In another apartment he found the person he sought – the same who visited the Duke of Buckingham’s harem, and, having relieved Alice Bridgenorth from her confinement there, had occupied her place as has been already narrated, or rather intimated. She was now much more plainly attired than when she had tantalised the Duke with her presence; but her dress had still something of the Oriental character, which corresponded with the dark complexion and quick eye of the wearer. She had the kerchief at her eyes as Christian entered the apartment, but suddenly withdrew it, and, flashing on him a glance of scorn and indignation, asked him what he meant by intruding where his company was alike unsought for and undesired.
“A proper question,” said Christian, “from a slave to her master!”
“Rather, say, a proper question, and of all questions the most proper, from a mistress to her slave! Know you not, that from the hour in which you discovered your ineffable baseness, you have made me mistress of your lot? While you seemed but a demon of vengeance, you commanded terror, and to good purpose; but such a foul fiend as thou hast of late shown thyself – such a very worthless, base trickster of the devil – such a sordid grovelling imp of perdition, can gain nothing but scorn from a soul like mine.”
“Gallantly mouthed,” said Christian, “and with good emphasis.”
“Yes,” answered Zarah, “I can speak – sometimes – I can also be mute; and that no one knows better than thou.”
“Thou art a spoiled child, Zarah, and dost but abuse the indulgence I entertain for your freakish humour,” replied Christian; “thy wits have been disturbed since ever you landed in England, and all for the sake of one who cares for thee no more than for the most worthless object who walks the streets, amongst whom he left you to engage in a brawl for one he loved better.”
“It is no matter,” said Zarah, obviously repressing very bitter emotion; “it signifies not that he loves another better; there is none – no, none – that ever did, or can, love him so well.”
“I pity you, Zarah!” said Christian, with some scorn.
“I deserve your pity,” she replied, “were your pity worth my accepting. Whom have I to thank for my wretchedness but you? – You bred me up in thirst of vengeance, ere I knew that good and evil were anything better than names; – to gain your applause, and to gratify the vanity you had excited, I have for years undergone a penance, from which a thousand would have shrunk.”
“A thousand, Zarah!” answered Christian; “ay, a hundred thousand, and a million to boot; the creature is not on earth, being mere mortal woman, that would have undergone the thirtieth part of thy self-denial.”
“I believe it,” said Zarah, drawing up her slight but elegant figure; “I believe it – I have gone through a trial that few indeed could have sustained. I have renounced the dear intercourse of my kind; compelled my tongue only to utter, like that of a spy, the knowledge which my ear had only collected as a base eavesdropper. This I have done for years – for years – and all for the sake of your private applause – and the hope of vengeance on a woman, who, if she did ill in murdering my father, has been bitterly repaid by nourishing a serpent in her bosom, that had the tooth, but not the deafened ear, of the adder.”

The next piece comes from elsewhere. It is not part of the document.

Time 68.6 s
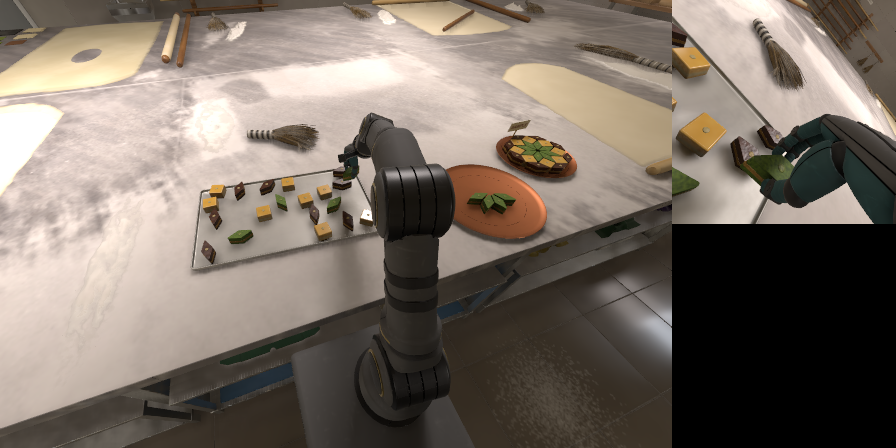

“Well – well – well,” reiterated Christian; “and had you not your reward in my approbation – in the consequences of your own unequalled dexterity – by which, superior to anything of thy sex that history has ever known, you endured what woman never before endured, insolence without notice, admiration without answer, and sarcasm without reply?”
“Not without reply!” said Zarah fiercely. “Gave not Nature to my feelings a course of expression more impressive than words? and did not those tremble at my shrieks, who would have little minded my entreaties or my complaints? And my proud lady, who sauced her charities with the taunts she thought I heard not – she was justly paid by the passing her dearest and most secret concerns into the hands of her mortal enemy; and the vain Earl – yet he was a thing as insignificant as the plume that nodded in his cap; – and the maidens and ladies who taunted me – I had, or can easily have, my revenge upon them. But there is one,” she added, looking upward, “who never taunted me; one whose generous feelings could treat the poor dumb girl even as his sister; who never spoke word of her but was to excuse or defend – and you tell me I must not love him, and that it is madness to love him! – I will be mad then, for I will love till the latest breath of my life!”
“Think but an instant, silly girl – silly but in one respect, since in all others thou mayest brave the world of women. Think what I have proposed to thee, for the loss of this hopeless affection, a career so brilliant! – Think only that it rests with thyself to be the wife – the wedded wife – of the princely Buckingham! With my talents – with thy wit and beauty – with his passionate love of these attributes – a short space might rank you among England’s princesses. – Be but guided by me – he is now at deadly pass – needs every assistance to retrieve his fortunes – above all, that which we alone can render him. Put yourself under my conduct, and not fate itself shall prevent your wearing a Duchess’s coronet.”
“A coronet of thistle-down, entwined with thistle-leaves,” said Zarah. – “I know not a slighter thing than your Buckingham! I saw him at your request – saw him when, as a man, he should have shown himself generous and noble – I stood the proof at your desire, for I laugh at those dangers from which the poor blushing wailers of my sex shrink and withdraw themselves. What did I find him? – a poor wavering voluptuary – his nearest attempt to passion like the fire on a wretched stubble-field, that may singe, indeed, or smoke, but can neither warm nor devour. Christian! were his coronet at my feet this moment, I would sooner take up a crown of gilded gingerbread, than extend my hand to raise it.”
“You are mad, Zarah – with all your taste and talent, you are utterly mad! But let Buckingham pass – Do you owe me nothing on this emergency? – Nothing to one who rescued you from the cruelty of your owner, the posture-master, to place you in ease and affluence?”
“Christian,” she replied, “I owe you much. Had I not felt I did so, I would, as I have been often tempted to do, have denounced thee to the fierce Countess, who would have gibbeted you on her feudal walls of Castle Rushin, and bid your family seek redress from the eagles, that would long since have thatched their nest with your hair, and fed their young ospreys with your flesh.”
“I am truly glad you have had so much forbearance for me,” answered Christian.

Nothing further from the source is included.